TL;DR: Read Bayesian ranking of items with up and downvotes or 5 star ratings by Jules Jacobs. I’ll get back to you on how to tune the priors and utility values.
Years ago, when I first had the idea that prompted me to register ficfan.org as a placeholder page, I went looking for a mathematical solution to the problem of bias in story ratings built from very small samples.
Given that this explanation of Wilson scores brought it back to mind, I thought I might as well blog about the topic for anyone who wants to know how to calculate average ratings properly.

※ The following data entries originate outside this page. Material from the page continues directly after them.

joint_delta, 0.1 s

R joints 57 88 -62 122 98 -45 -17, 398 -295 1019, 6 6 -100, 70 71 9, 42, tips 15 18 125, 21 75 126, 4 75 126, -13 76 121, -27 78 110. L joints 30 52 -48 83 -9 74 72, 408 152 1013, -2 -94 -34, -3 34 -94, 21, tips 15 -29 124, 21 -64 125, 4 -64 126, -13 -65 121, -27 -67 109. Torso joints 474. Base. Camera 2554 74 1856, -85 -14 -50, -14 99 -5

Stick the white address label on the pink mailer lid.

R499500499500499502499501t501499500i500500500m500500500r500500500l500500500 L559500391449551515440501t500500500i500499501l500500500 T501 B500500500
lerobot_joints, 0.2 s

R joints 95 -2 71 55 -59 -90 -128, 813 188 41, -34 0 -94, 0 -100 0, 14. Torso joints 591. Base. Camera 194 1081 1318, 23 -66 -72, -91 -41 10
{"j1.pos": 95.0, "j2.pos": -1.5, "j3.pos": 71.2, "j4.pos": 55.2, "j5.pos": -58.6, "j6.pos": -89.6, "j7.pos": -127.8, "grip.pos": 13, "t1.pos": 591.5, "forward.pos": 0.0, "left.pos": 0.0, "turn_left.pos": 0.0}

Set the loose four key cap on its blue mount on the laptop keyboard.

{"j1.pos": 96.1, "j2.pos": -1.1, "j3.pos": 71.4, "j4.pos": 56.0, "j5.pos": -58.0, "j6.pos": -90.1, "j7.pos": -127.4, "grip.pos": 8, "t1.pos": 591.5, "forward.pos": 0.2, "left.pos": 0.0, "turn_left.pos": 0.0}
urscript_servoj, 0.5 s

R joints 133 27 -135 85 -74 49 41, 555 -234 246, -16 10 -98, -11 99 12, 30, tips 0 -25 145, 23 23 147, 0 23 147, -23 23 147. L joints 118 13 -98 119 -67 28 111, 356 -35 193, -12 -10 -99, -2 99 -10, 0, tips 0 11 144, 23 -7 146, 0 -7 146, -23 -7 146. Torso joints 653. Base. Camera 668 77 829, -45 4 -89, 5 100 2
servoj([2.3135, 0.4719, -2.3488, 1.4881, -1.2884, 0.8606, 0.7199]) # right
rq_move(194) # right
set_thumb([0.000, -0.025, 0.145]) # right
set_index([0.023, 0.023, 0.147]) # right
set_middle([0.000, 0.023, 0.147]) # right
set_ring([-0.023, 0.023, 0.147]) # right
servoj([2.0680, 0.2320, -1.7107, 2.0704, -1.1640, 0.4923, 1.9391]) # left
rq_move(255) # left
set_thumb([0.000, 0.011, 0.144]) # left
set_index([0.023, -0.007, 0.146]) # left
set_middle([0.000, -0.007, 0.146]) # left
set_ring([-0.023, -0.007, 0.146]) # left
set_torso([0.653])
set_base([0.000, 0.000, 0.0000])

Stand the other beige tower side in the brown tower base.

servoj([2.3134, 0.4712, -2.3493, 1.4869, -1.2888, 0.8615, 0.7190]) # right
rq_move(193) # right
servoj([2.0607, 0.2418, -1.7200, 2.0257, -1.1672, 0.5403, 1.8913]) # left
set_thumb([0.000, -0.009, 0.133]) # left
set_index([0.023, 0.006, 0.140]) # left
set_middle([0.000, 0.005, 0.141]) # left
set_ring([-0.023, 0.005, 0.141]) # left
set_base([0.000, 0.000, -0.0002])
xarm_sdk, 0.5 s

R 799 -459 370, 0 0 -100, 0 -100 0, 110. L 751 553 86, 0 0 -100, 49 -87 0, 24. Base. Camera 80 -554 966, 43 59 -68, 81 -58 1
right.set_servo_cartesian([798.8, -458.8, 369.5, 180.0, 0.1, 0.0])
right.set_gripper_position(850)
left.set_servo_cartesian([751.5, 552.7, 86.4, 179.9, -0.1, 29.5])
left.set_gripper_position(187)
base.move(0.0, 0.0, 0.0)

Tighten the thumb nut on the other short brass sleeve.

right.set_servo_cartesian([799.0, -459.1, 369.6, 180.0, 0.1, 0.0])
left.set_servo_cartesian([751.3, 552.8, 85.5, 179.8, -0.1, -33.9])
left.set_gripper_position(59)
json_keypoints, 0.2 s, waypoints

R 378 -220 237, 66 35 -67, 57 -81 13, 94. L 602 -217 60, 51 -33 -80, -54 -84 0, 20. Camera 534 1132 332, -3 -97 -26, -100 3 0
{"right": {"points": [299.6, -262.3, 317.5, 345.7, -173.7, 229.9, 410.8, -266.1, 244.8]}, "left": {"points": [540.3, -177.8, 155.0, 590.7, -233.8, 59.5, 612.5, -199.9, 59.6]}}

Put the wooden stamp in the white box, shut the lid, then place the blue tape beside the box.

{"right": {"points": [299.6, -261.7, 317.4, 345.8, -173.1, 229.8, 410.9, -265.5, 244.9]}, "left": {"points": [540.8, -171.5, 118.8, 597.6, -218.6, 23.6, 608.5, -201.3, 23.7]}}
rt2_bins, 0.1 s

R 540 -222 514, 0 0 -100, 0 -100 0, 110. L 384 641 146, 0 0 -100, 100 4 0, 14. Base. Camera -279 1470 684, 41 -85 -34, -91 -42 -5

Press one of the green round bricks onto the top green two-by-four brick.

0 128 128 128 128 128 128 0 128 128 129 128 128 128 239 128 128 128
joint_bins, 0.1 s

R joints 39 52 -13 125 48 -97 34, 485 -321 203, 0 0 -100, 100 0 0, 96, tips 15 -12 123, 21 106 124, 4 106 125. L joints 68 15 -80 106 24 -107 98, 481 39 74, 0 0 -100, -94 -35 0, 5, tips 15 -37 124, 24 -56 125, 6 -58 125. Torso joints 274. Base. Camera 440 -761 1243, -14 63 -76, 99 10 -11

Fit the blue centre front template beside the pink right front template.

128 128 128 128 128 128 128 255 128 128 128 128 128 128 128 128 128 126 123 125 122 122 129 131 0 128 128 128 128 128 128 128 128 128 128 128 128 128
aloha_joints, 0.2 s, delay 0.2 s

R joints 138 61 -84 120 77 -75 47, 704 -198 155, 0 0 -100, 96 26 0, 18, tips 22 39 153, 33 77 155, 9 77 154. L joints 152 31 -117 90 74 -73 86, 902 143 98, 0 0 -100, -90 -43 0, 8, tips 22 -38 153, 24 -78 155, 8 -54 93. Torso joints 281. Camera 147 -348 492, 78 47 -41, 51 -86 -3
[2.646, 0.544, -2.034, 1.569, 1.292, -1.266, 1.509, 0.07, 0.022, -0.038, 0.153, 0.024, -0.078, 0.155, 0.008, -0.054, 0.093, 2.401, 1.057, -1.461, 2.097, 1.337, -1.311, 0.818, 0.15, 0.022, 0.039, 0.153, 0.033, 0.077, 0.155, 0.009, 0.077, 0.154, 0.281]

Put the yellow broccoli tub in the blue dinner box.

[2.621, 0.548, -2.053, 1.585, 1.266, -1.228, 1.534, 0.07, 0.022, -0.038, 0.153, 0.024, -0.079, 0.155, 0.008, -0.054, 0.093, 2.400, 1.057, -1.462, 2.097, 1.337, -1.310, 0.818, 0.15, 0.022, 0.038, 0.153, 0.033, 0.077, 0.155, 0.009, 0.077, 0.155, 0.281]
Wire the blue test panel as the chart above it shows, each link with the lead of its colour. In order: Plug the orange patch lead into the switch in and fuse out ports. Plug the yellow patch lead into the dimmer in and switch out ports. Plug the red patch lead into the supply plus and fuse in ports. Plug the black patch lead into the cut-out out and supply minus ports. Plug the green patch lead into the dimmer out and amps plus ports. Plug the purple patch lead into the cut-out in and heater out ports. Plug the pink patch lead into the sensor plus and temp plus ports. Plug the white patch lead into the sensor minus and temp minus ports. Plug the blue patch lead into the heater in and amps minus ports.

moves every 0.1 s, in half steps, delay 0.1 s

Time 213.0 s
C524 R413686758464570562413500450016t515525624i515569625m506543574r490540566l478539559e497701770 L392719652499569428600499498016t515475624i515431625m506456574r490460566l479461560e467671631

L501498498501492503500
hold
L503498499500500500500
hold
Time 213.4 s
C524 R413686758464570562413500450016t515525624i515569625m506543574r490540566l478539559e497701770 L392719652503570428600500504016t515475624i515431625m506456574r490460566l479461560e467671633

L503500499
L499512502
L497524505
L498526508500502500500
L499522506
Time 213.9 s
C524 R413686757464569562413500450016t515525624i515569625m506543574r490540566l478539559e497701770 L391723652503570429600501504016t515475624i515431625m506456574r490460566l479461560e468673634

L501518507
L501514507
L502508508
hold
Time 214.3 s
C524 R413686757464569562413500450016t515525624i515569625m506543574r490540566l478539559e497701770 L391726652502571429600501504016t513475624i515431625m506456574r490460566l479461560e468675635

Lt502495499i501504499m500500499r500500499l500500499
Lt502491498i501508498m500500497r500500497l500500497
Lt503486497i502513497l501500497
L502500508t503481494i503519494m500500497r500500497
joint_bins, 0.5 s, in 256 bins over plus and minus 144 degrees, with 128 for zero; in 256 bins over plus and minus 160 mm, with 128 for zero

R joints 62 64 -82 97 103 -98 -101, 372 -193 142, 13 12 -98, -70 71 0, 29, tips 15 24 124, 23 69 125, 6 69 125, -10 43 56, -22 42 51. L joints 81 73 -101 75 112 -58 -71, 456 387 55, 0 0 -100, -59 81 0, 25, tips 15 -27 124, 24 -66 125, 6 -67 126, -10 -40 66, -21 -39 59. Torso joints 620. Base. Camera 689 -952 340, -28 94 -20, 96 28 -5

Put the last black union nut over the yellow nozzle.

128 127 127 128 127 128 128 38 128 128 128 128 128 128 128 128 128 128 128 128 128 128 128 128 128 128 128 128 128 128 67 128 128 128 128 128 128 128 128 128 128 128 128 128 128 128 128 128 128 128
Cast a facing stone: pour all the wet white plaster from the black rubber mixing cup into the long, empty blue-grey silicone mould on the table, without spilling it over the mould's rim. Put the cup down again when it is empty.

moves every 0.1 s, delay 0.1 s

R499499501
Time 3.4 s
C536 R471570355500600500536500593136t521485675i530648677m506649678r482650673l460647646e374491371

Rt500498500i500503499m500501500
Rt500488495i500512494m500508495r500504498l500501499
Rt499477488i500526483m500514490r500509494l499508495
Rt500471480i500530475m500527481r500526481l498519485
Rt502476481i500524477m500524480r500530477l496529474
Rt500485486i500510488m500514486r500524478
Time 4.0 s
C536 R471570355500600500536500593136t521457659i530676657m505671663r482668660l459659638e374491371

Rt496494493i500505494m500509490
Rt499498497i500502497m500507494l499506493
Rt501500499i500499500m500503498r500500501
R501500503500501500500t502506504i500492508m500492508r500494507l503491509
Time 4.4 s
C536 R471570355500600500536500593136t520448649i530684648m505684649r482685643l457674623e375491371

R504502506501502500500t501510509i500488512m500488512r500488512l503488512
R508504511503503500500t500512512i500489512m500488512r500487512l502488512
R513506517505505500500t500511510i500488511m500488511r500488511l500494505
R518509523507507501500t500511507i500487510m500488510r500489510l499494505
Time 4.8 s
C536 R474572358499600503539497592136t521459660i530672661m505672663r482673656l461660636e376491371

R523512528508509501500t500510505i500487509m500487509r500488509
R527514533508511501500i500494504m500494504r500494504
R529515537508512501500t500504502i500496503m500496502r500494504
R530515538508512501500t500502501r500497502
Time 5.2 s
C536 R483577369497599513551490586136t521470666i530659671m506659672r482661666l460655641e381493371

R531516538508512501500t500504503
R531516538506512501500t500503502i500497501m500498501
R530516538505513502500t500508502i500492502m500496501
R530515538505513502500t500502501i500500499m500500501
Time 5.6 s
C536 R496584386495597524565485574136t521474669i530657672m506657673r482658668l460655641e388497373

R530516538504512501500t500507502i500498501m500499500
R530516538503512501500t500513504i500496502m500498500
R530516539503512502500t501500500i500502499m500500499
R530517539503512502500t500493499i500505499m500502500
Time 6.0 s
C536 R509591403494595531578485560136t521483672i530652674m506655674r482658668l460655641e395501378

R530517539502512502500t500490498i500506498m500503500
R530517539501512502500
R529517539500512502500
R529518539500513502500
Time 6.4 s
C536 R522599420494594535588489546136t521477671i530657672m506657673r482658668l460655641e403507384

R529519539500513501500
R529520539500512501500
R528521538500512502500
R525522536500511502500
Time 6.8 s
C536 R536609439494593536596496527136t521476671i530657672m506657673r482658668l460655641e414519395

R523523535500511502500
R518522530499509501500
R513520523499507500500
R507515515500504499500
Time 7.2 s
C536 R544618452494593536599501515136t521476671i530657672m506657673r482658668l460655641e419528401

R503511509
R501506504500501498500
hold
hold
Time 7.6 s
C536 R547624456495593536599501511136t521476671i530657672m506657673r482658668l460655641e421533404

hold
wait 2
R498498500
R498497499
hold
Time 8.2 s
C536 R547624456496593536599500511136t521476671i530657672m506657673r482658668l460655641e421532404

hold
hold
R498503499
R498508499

I’d recently finished a very basic statistics course and, when I stumbled across How Not To Sort By Average Rating by Evan Miller, I recognized the principle of using the lower bound of a confidence interval, but didn’t know how to generalize it to the multivariate data that is an out-of-5 rating and didn’t find any candidates that were as well-suited to use by a stats novice as Miller’s post.
Since then, that very question got asked on Cross Validated (the StackExchange site for statistics), and a good point was made: The “lower bound of a confidence interval” method will seriously under-estimate things with a low number of ratings.
raegtin gives a good theoretical answer for methods of resolving that problem, but I didn’t yet have the much better stats textbook that’s now in my TODO pile and wasn’t in the mood to soldier through the theory on my own, so I kept looking.
Not longer after that answer, Evan Miller came back with a less hacky solution for up/down ratings which makes good reading if you’re trying to learn the theory without a textbook… but still didn’t meet my “I don’t trust my math. Give me something someone else trusts.” needs.
Now, that said, some people do apply the Wilson score to multi-value data by scaling the range down to between 0 and 1, so a middling rating counts as half an up vote. That’s what this MySQL solution and this Node.JS module do) but it has a big flaw. As Apocalisp pointed out when someone else thought of the idea, it leaves you with 300 3-star ratings being equivalent to 100 5-star ratings. He suggests calculating a Wilson confidence interval for each possible score, then working from there (and I’ve seen it suggested elsewhere), but I wouldn’t feel comfortable with that even if his suggestion had been around earlier, because I couldn’t find a detailed breakdown of why it would produce good results.
Ironically, the oldest resource (What is a better way to sort by a 5 star rating? on StackOverflow) is one I found just recently (Google Fu failure!). Despite that, it’s probably the most useful of the StackOverflow answers.
That said, let’s get on to the aforementioned resources it links.
In 2014, Evan Miller came back with “Ranking Items With Star Ratings“, which is a detailed look at the problem and how to solve it… unfortunately, I was sleep deprived when I encountered it and the massive wall of equations which didn’t end in sample code prompted me to shelve it for later. (Ironically, I can’t evaluate it right now either, because today is the one day this week that I slept terribly and I’m too busy to risk delaying this post until I have time.)
Finally, I came across “Bayesian ranking of items with up and downvotes or 5 star ratings” by Jules Jacobs (written in response to Evan Miller’s improved upvote/downvote code) which is in a form my sleep-fogged brain can handle.
It’s a simple, easy-to-understand explanation for people with minimal background in statistics, it guides you through thinking at the problem from the right direction (eg. what does the utility function really mean?), and comes with Python example code for if you really can’t be bothered to do anything more than copy-paste code.
As for making it efficient, the fact that it’s a modified arithmetic mean allows us to calculate it incrementally as long as we store both the score and the total number of votes with enough precision that we don’t have to worry about rounding errors.
- Multiply the average by the total vote count to reverse the final step of the process and produce what I’ll call the “expanded average”.
- Perform the weighting calculations for the new value
- Add it to the expanded average.
- Divide the expanded average by the new total number of votes.
This works because of two properties:
- Addition is commutative, so it doesn’t matter which order you sum together the individual ratings.
- The division and multiplication are symmetric, so
1 + 2+ 3 + 4 + 5and
((1 + 2 + 3 + 4) / 4 * 4) + 5are mathematically equivalent.
It’s not perfect, since you don’t have a nice averaged number in the range from 0 to 5 to display, but it’s definitely a good start if sorting and graphical visualizations are your goal. (Evan Miller’s approach is probably best if you need to display numbers.)
That leaves only one question: How do you tune your priors and utilities? …I’ll get back to you on that one after I have time to research it.